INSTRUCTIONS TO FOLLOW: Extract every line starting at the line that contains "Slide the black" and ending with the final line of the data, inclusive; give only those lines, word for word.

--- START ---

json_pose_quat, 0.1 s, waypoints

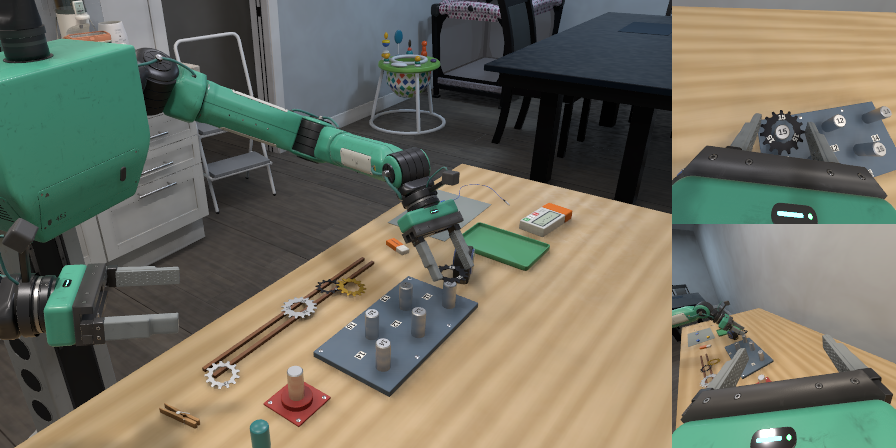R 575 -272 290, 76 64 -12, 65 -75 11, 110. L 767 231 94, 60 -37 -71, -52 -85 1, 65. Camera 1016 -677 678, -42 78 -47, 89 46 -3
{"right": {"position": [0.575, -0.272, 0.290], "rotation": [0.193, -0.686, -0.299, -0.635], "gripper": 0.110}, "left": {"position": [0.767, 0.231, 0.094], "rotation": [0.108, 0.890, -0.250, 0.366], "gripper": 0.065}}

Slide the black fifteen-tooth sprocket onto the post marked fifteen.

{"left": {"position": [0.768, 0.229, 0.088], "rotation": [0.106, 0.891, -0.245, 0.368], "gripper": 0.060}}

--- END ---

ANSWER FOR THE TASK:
Slide the black fifteen-tooth sprocket onto the post marked fifteen.

{"left": {"position": [0.768, 0.229, 0.088], "rotation": [0.106, 0.891, -0.245, 0.368], "gripper": 0.060}}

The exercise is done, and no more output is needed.